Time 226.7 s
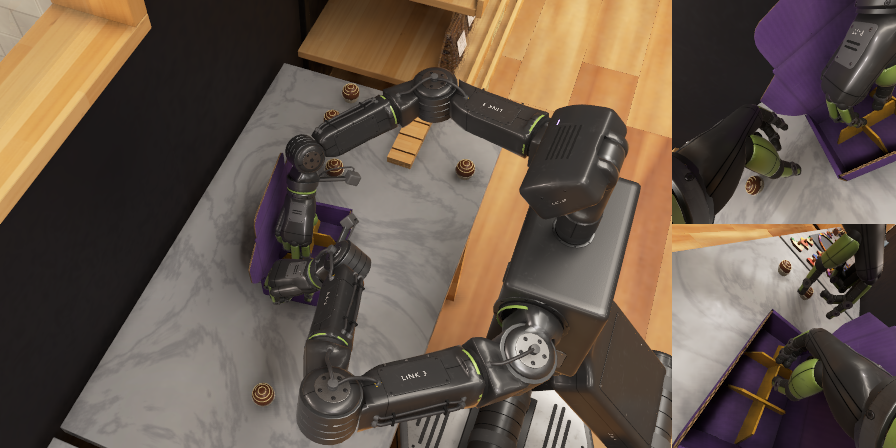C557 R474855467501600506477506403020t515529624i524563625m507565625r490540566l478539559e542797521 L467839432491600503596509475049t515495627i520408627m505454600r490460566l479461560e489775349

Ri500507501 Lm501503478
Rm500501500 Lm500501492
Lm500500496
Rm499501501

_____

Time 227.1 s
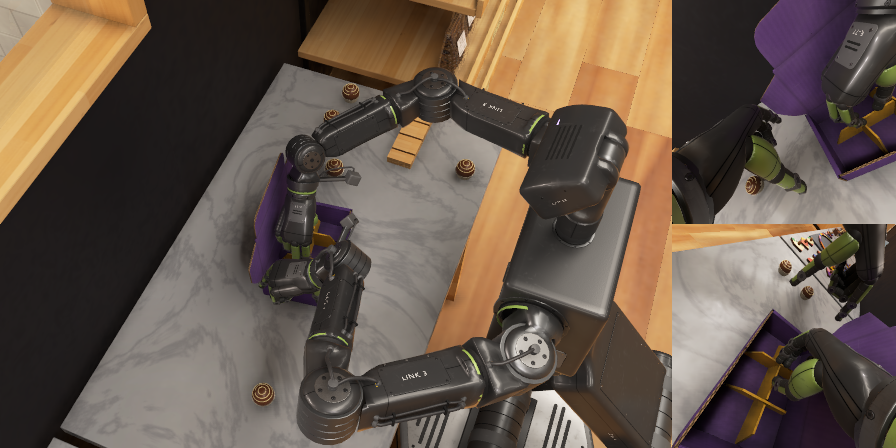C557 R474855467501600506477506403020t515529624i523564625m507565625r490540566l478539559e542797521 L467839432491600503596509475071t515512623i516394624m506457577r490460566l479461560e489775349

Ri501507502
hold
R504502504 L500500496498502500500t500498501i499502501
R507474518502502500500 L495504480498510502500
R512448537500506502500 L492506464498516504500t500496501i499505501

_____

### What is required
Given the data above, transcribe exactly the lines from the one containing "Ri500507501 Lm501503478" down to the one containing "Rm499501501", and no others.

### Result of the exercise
Ri500507501 Lm501503478
Rm500501500 Lm500501492
Lm500500496
Rm499501501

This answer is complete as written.